As waipu.tv was a new player entering an existing market (and expecting rapid growth), scalability was one of the fledgling project’s first requirements. In order to ensure this, the project was designed around a microservices architecture, i.e. one comprising small, standalone, linked services which can be flexibly replicated and swapped out.
The backend comprises around thirty such services. These include video streaming, the electronic program guide (EPG) and the recording function, as well as user registration and administration. But even functions which are not externally visible, such as the generation of video preview images or rights management for the various subscription models, are implemented as standalone services: There is, therefore, a fundamental distinction between the types of service which are accessed via an API or GUI and those which are used exclusively for internal processing.
In addition to allowing systems to grow with user numbers and requirements, microservices also enable them to react quickly to spikes in load. Major load spikes usually affect only certain aspects of the overall architecture: user registration will spike, for example, during active campaigns to attract new customers, while usage is heavy during the Sunday evening crime shows. Both services run – as do the program guide (EPG), the recording function and many other – independently and redundantly. This ensures that, if one service fails, the system can immediately switch over to a replacement, while usage spikes can be handled by adding additional instances. Each service even manages its own data persistence, rendering it completely independent of any central database system. This means that heavy loads on individual services pose no problems for the stability of the system as a whole.

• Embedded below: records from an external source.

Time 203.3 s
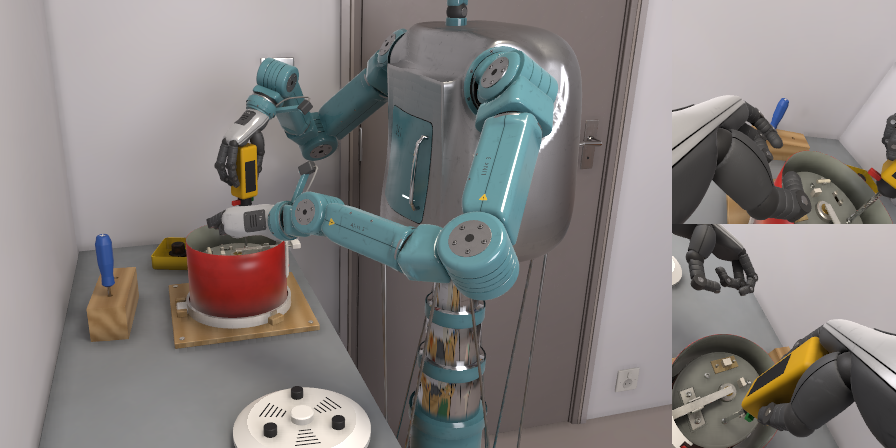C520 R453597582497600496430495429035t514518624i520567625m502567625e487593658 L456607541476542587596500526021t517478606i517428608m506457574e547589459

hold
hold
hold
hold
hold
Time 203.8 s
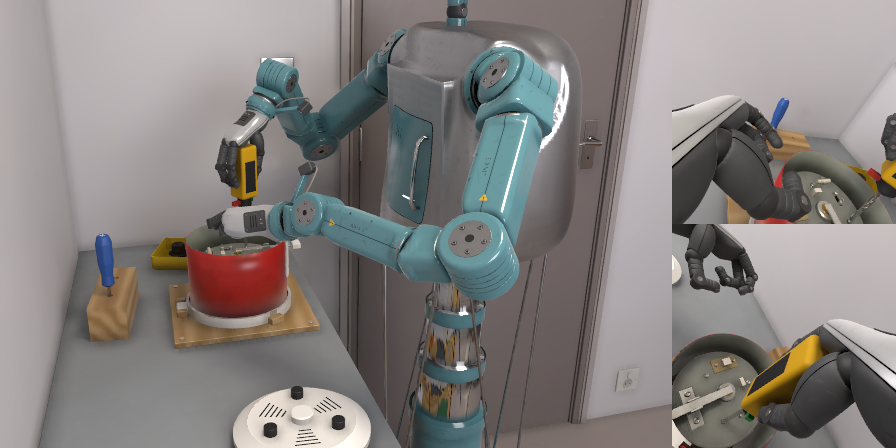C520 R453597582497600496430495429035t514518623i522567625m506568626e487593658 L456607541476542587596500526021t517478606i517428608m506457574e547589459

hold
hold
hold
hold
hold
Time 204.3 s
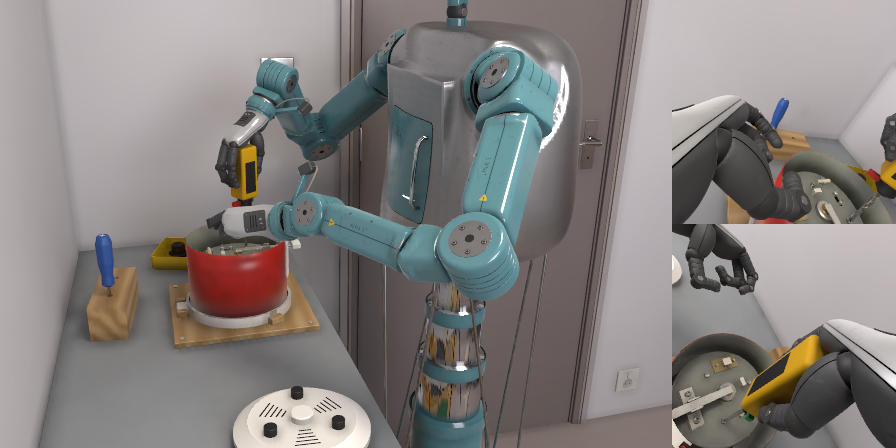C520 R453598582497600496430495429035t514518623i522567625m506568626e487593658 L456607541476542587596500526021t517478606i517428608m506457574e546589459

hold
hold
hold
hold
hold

In creating this type of architecture, the clear delineation of individual services and the definition of their interfaces play central roles.
Microservices do not just distinguish themselves in terms of their stability and scalability. Agile project management and the use of small development teams eliminate the need for a dedicated operations team. Maintaining the individual services is thus the responsibility of the people who designed and developed them, a concept that facilitates smooth and efficient operations.

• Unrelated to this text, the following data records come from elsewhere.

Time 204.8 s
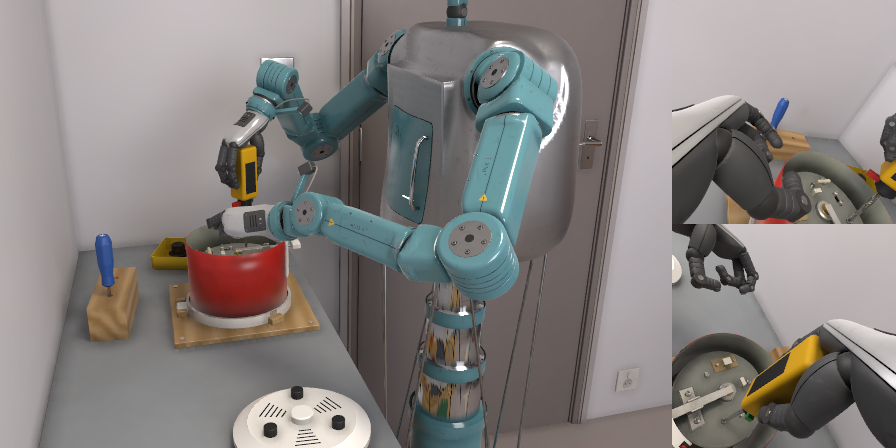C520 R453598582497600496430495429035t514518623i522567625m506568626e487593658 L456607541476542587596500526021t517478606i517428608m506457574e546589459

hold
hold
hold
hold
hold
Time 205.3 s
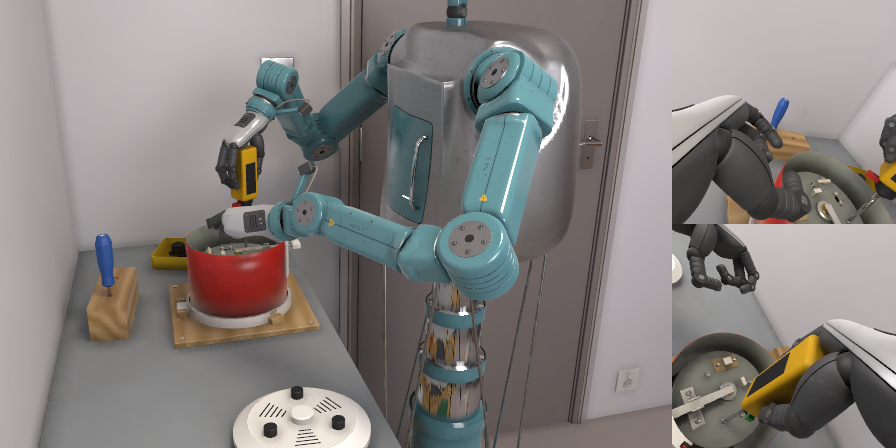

100 % Cloud, 100 % in Germany
One important pillar underlying waipu.tv’s flexibility and stability is the complete outsourcing to Amazon Web Services (AWS). The implementation of the services using EC2 instances enables rapid scaling, whereas the use of Functions as a Service (AWS Lambda) as the smallest functional unit further simplifies the microservices architecture.
In order to comply with the target group’s data protection requirements, all data is stored and processed only at Amazon’s data centre in Frankfurt in Germany.

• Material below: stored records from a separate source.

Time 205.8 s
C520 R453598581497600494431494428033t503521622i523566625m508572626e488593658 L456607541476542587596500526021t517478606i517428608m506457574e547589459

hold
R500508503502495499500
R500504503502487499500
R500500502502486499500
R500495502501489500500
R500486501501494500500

State-of-the-art, polyglot architecture
The services themselves are based on Java Virtual Machine (JVM) and are, to a large extent, written in Java in order to create a universal, easily readable code basis. The JVM also enables the seamless use of Clojure, the Lisp dialect which is used in this project. Unlike object-oriented Java, Clojure encourages a functional style with short, concise code, which permits considerably leaner structures. In addition, Clojure lends itself to interactive development in a REPL (Read-Eval-Print Loop), which enables new features to be more rapidly tested than they can through laborious compiling of the entire code, which is the case in many Java programming environments. Also lending itself to the use of a microservices architecture is the easy implementation of concurrency and statefulness enabled by Clojure.
For the development of the services, the EXARING team and inovex created a heavily automated pipeline. This enables the program-based deployment of features on the development system. In order to maintain quality control, however, publication to the preview and productive systems is still triggered manually. This human intervention does not, however, cause any problems with the development speed, as data is published to the productive system at least once a day.
Whereas the pipeline is currently based on GitLab CI and administered using Terraform, the company plans to move the services to Docker with Kubernetes orchestration in the near future.
The entire waipu.tv project is characterised by forward-thinking planning, from laying the dedicated fibre optic infrastructure right through to the architecture of the finished product. In inovex, EXARING found the perfect partner. inovex’s years of experience with the most diverse technologies enabled the project to be perfectly tailored to EXARING’s requirements.
This meant that the resources required for the project, from the Minimum Viable Product stage to the rollout of the app, were both manageable and capable of handling sudden leaps in growth.
- 30+ Services
- 60+ EC2 instances
- 20 million/2 terabytes of EPG images
- 50+ Git Repositories
- 9 Redis instances (AWS ElastiCache)
- 7 PostgreSQL instances (AWS RDS)
- Amazon Web Services
- GitLab CI